“Oh, nothing,” I said, snapping the book shut. “Just wondering if I’m a joke to the seers. ‘Let’s tell everyone this half-breed with no access to her mana will be the savior of kingdoms and clans, and see how many corpses pile up while they wait.”
Wynnie shook her head, though a grin tilted her lips. “I think everything is a joke to the seers. Most of the time I think they’re doing it on purpose, but I don’t know why anyone would base their life choices off of them.”
A stab of guilt gnawed through me.
I couldn’t quite put Nevara in the same category as the other seers. I didn’t see her as a manipulator, a liar, or just another seer twisting me like a pawn. I hoped she was better than that.
But hope was dangerous.
Then again, if the book had taught me anything, it was that even dragons abandoned the realm when hope finally ran out, and mine had been in short supply enough as it was.
I shut the book on dragons at last. Some part of me had hoped that the palace had given it to me in the same way the oddly opinionated closet sometimes threw out just the outfit I needed. I had thought perhaps the book might provide some unexpected answers about the monster getting through the wards, or my mana, or literally anything.
But I was out of books and out of options. I needed my frost-damned compendium.
Draven
I felther before I saw her.
I had already leapt to my feet after yet another puncture against the wards, when the pull between us grew even more taut than usual. Then the door swung open on its hinges, and she stood in its frame.
Her navy hair was piled on top of her hair in a haphazard style I was certain Mirelda hadn’t approved. Several waves sprung free to frame her delicate features.
She must have been bundled in her blankets—warm—because she hadn’t thrown a dressing gown over her silky nightgown. But she wasn’t warm anymore, evident by the hardened peaks straining the thin silver fabric.
A rush of heat cut through the cold that coursed through my veins, sharp and unwelcome.
She followed my gaze before she hurriedly crossed her arms over her chest, a pale pink blush spreading across her cheeks.
She stepped inside, shutting the door behind her with her hip. Then she turned to face me, silhouetted by the river of green and teal lights shining from the night sky.

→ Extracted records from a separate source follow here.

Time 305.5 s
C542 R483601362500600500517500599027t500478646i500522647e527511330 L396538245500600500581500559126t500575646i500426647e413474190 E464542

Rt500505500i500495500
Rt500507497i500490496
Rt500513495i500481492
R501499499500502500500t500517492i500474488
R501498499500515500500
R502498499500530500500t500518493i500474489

“I need you to take me to my father’s estate.”
Of course she came here to throw everything to hells, right as I finally had word that the Archmage would arrive tomorrow.
All at once, I saw her standing in the hall between our rooms.
We have to get to Thistlerun Keep. You have to take me there now.
She wasn’t panicked now like she had been then, but there was a subtle desperation coming through all the same that I didn’t begin to trust.
“No.” I told her what I should have said the first time, if I hadn’t been too distracted by her tears and the emotions rolling off of her.
Or more accurately, if I hadn’t been distracted by the fact that I cared about those things, the unsettling awareness that my wife had the power to make me act against every sense of reason.
I knew better now.
She tilted her chin in the obstinate way that meant she was about to push back, and I cut her off, crossing my arms.
“Need I remind you what happened the last time you begged me to icewalk you somewhere?”
Her lips parted, and she stood to her full, yet still insubstantial, height. “No, you don’t need to remind me of my capture and subsequent torture, though I do appreciate the offer.”
Sarcasm coated her tone like snow on a broken window, obscuring the jagged edges of her words.
A muscle worked in my jaw at the reminder that she had been hurt there. The air came to life around us, swirling in a menacing icy arc that dislodged several more wavy strands of hair from Everly’s messy bun. I forced myself to take a breath, to remember that whatever else had happened to her, she had told me more than once that she would rather be there.
That she wasn’t above working toward that end.